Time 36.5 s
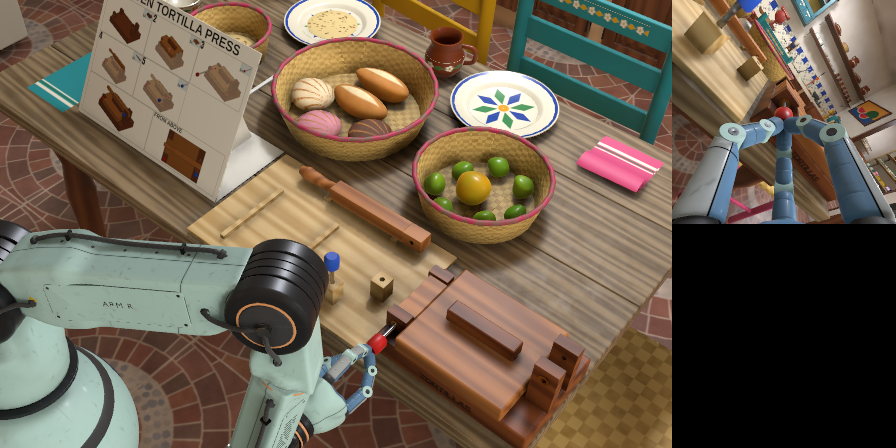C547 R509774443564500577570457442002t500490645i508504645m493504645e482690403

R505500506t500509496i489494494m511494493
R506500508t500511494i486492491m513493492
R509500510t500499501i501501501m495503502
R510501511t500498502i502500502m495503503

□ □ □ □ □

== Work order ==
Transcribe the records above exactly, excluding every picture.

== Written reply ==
Time 36.5 s
C547 R509774443564500577570457442002t500490645i508504645m493504645e482690403

R505500506t500509496i489494494m511494493
R506500508t500511494i486492491m513493492
R509500510t500499501i501501501m495503502
R510501511t500498502i502500502m495503503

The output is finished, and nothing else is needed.